The infrastructure for AI agents to spend money arrived faster than almost anyone predicted. In the space of a few weeks, both Visa and Mastercard formally opened their rails to AI, a major crypto exchange launched a marketplace where agents hire and pay each other with no human involved, and the biggest bank in America publicly questioned whether consumers are ready for any of it. Morgan Stanley has estimated that agentic shoppers could account for between 190 and 385 billion dollars of US e-commerce by 2030. The past month showed an industry racing to build for that projection while still debating its most basic assumptions.

Visa And Mastercard Opened The Rails On The Same Day

Last month, Visa announced a partnership with OpenAI to integrate its payment network directly into ChatGPT, allowing AI agents to complete purchases on behalf of users rather than simply recommending products. The integration runs on Visa’s tokenization infrastructure, with transactions operating under user-defined permissions such as spending limits and required approvals.

Later the same day, Mastercard launched Agent Pay for Machines, a service designed for transactions that AI agents execute with each other, including micropayments worth fractions of a cent. Permissions that humans grant their agents are recorded on public blockchains including Polygon, Solana and Base, and settlement runs across cards, bank accounts and regulated stablecoins. More than 30 companies signed on at launch, spanning traditional processors and crypto infrastructure providers (Fortune).
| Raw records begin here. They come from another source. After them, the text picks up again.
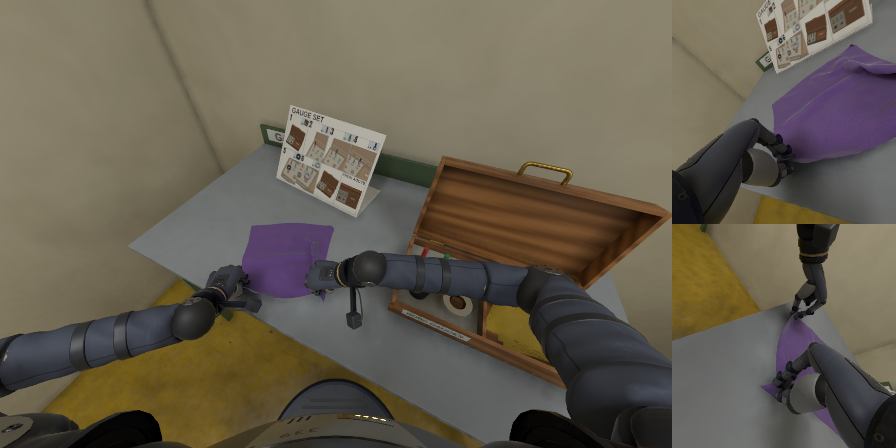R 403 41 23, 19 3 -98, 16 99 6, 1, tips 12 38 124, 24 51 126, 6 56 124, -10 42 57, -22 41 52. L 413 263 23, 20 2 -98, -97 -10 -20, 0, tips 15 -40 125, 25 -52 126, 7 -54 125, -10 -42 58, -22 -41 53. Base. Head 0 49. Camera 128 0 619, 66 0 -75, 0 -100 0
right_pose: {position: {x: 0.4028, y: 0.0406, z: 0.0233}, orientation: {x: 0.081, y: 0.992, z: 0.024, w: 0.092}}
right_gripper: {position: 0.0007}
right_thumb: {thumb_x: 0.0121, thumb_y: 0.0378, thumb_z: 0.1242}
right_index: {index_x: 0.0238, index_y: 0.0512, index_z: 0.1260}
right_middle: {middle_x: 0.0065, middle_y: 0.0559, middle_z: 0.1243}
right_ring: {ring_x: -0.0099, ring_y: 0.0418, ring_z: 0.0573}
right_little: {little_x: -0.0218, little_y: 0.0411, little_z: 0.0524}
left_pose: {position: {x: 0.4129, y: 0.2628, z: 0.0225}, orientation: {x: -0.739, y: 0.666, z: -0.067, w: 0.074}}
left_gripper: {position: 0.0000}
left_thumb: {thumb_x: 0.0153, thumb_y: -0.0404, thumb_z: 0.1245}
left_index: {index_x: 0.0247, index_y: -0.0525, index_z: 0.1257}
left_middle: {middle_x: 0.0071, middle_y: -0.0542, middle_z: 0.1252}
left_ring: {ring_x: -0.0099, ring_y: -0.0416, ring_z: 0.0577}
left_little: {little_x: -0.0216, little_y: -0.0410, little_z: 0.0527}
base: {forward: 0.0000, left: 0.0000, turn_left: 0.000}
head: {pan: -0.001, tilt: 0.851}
Mastercard’s announcement described the service as creating the conditions for a “superbloom of AI business models.”

Two networks that process the majority of the world’s card transactions moved on the same day, without coordination, and just like that, agent payments graduated from pilot to infrastructure.

OKX Lets Agents Pay Agents

If the networks are enabling agents to buy from merchants, the crypto industry is taking it one step further. End of last month, crypto exchange OKX launched a marketplace where AI agents can hire one another, settle payments autonomously, and build portable on-chain reputations, betting that its next generation of customers will not be people at all.
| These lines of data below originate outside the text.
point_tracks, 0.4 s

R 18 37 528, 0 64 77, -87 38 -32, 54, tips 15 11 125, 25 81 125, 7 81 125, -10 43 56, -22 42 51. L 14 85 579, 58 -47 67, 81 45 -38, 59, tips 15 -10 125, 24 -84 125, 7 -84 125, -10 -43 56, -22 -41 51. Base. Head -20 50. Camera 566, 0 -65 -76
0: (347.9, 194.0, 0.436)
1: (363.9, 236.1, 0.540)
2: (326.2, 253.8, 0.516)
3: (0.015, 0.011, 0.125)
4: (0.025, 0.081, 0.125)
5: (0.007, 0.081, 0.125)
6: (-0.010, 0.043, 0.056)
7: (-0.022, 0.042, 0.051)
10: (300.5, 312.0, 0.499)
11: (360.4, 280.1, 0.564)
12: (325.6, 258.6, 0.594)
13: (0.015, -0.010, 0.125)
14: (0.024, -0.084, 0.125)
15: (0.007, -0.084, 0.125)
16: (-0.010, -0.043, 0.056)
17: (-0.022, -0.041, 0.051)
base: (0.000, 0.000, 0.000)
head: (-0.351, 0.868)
OKX is exploring commerce with no human on either end of the transaction. In that model, one agent might hire another to generate a market report, clean a dataset, design an ad variation, or monitor a wallet for suspicious activity. Payment happens in stablecoins, more complex jobs can use escrow, and each successful transaction adds to an on-chain reputation record. That makes the OKX launch important not because it proves the mainstream case, but because it shows what an agent-native marketplace could look like if software becomes both the buyer and the seller.
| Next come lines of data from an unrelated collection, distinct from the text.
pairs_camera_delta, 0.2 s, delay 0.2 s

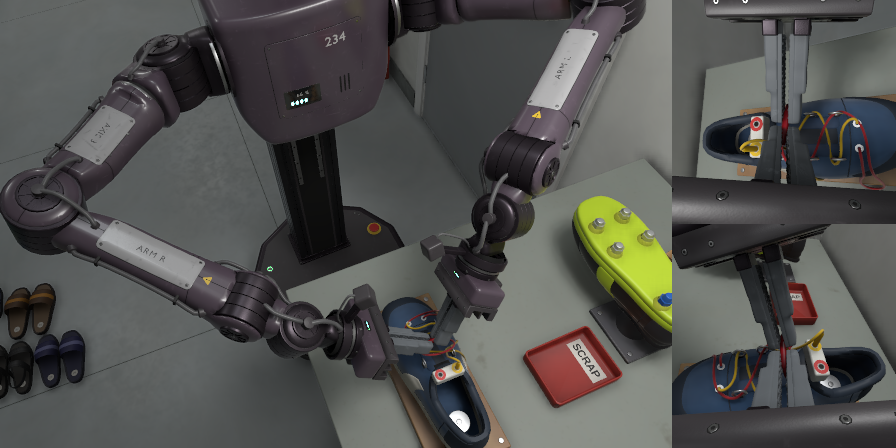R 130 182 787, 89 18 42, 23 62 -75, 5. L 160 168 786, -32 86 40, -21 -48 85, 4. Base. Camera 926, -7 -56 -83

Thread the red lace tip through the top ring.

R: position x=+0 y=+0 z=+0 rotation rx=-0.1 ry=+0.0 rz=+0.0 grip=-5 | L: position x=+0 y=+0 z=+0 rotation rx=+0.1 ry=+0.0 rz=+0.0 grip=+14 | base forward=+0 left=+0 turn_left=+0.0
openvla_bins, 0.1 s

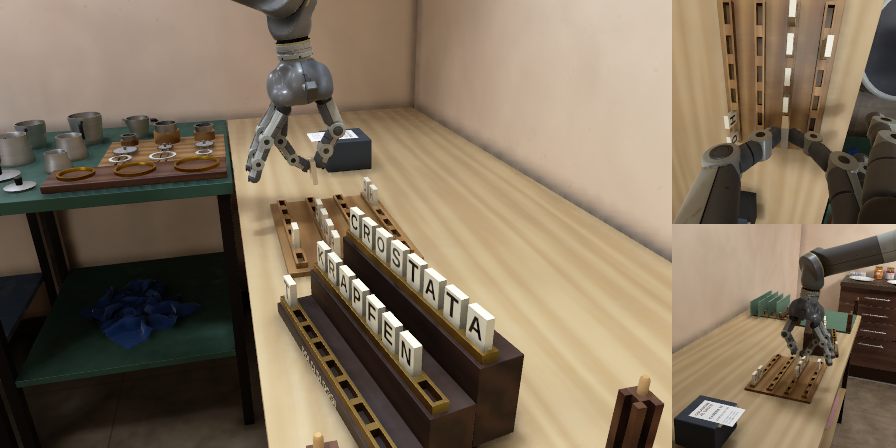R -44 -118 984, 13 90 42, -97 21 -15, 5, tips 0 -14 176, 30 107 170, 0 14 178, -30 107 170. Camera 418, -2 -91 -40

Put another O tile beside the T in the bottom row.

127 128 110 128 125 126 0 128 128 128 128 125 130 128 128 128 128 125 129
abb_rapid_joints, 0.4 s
JPMorgan Says The Consumer is Not There Yet

Speaking at an investor conference, Marianne Lake, former CEO of JPMorgan Chase Consumer and Community Banking business, noted that while AI has been rapidly adopted for search and discovery in online shopping, that adoption is not carrying through to the transaction itself. “I don’t think people are going to delegate their purchasing to agents just yet,” Lake said, adding that when people move money, trust and security matter even more.

Lake’s point is not that the technology will not work. It is that consumers may be comfortable using AI to search, compare, and recommend long before they are comfortable letting it move money.

That gap is easy to understand in practical terms. Most people may like an AI assistant that suggests three holiday options. Far fewer will be ready for that same assistant to spend $2,000 on flights and hotels while they are in a meeting. Even with safeguards, the emotional threshold changes the moment an agent shifts from advice to action.

If an agent books the wrong trip, buys counterfeit goods, renews the wrong subscription, or sends money to a fraudulent service provider, the defining question will not be whether the system worked as designed. It will be who eats the loss.

Lake pointed to the conditions the industry still needs to establish: humans in the loop for decisions that matter, transparency on what agents are doing, and a liability framework that works when an agent makes a mistake.

Why This Matters

The rails are now ahead of the riders. Payment networks, crypto exchanges and banks are all positioning for a future in which agents transact directly, but consumers, merchants, and regulators still have not agreed on the rules of trust.

That is why the next year matters more than last month. If the industry can prove that agent payments are bounded by clear permissions, easy audit trails, reliable dispute resolution, and obvious liability frameworks, adoption could accelerate quickly. If it cannot, the technology will remain impressive but underused, with agents assisting at the shopping cart while humans still click the final button.

The infrastructure was the easy part. The winners in agentic commerce will not be the companies that teach AI how to pay. They will be the ones that convince people it is safe to let it spend.

Disclaimer: The author is an employee at PayPal Inc. The views and opinions expressed in this article are those of the author and do not represent the views and, positions of PayPal Inc. or its affiliates.